Conversely, when the government gets the money of the rich we're all worse off. Up front, successful taxation of the superrich means there's less investment. This means fewer companies, fewer jobs, and lower wages.

But consider what else happens. When governments are showered with revenues they spend them. The left should properly hate this given the propensity of politicians to try and save the world with the money and blood of others. Since World War II federal revenues have surged, and with the increase, horrid amounts of U.S. treasure and blood have been wasted on naïve attempts to protect, fix, and "democratize" the rest of the world.

Lower revenues should also cheer the right. Medicare began in 1965 as a $3 billion program, but thanks to massive federal revenue inflows over the last 50 years Medicare has ballooned to what will soon be a $1 trillion annual federal program. Despite this, it still hasn't worked from the standpoint of universal healthcare for the elderly.
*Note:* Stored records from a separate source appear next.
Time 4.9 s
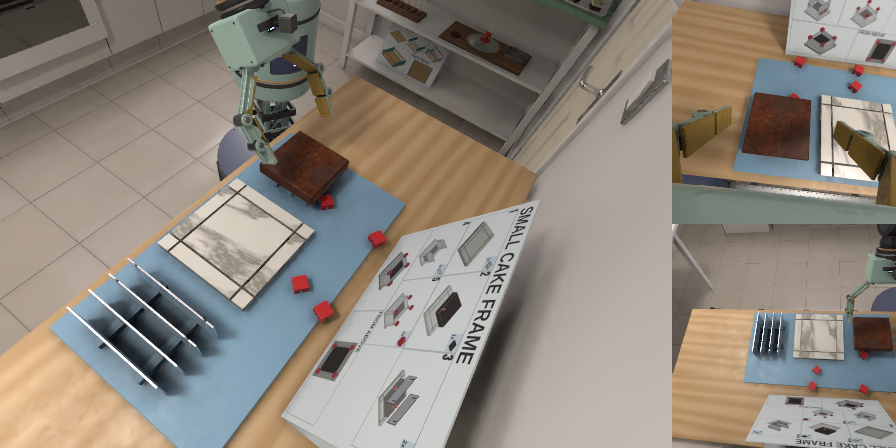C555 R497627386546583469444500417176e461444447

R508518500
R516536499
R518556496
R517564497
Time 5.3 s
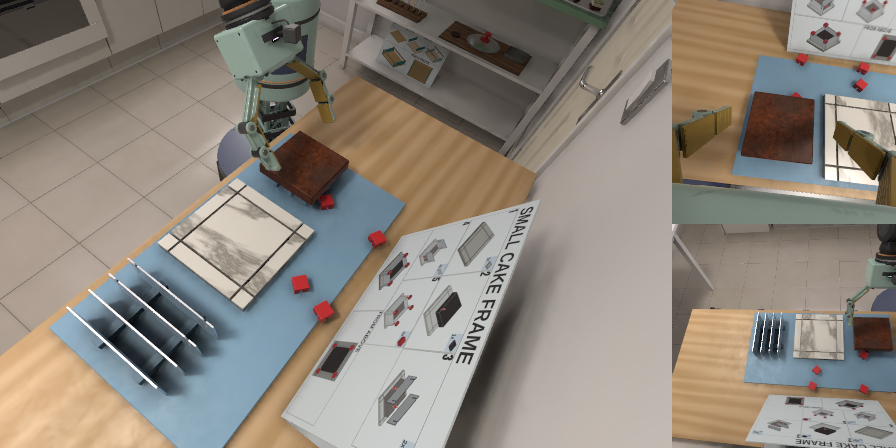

Abundant federal tax revenues have proven a huge negative for the American people. This is true regardless of one's ideology. Thanks to massive federal tax collections wars have been too easy to enter into, faulty programs have been too easily funded; all of this succeeding only insofar as it's elevated the status of politicians and their enablers in Washington.

So while Trump's alleged non-taxation is the logical result of the tax-code arrogance that's come to define the political class, one positive tradeoff has been that perhaps Treasury hasn't collected as much in taxes as it might have. Whatever the answer, we're not made better off when individuals hand over more of their wealth to the federal government. Trump's supposed tax avoidance is something all sides should cheer.

 

John Tamny is editor of RealClearMarkets, Director of the Center for Economic Freedom at FreedomWorks, and a senior economic adviser to Toreador Research and Trading (www.trtadvisors.com). He's the author of Who Needs the Fed? (Encounter Books, 2016), along with Popular Economics (Regnery, 2015).  His next book, set for release in May of 2018, is titled The End of Work (Regnery).  It chronicles the exciting explosion of remunerative jobs that don't feel at all like work.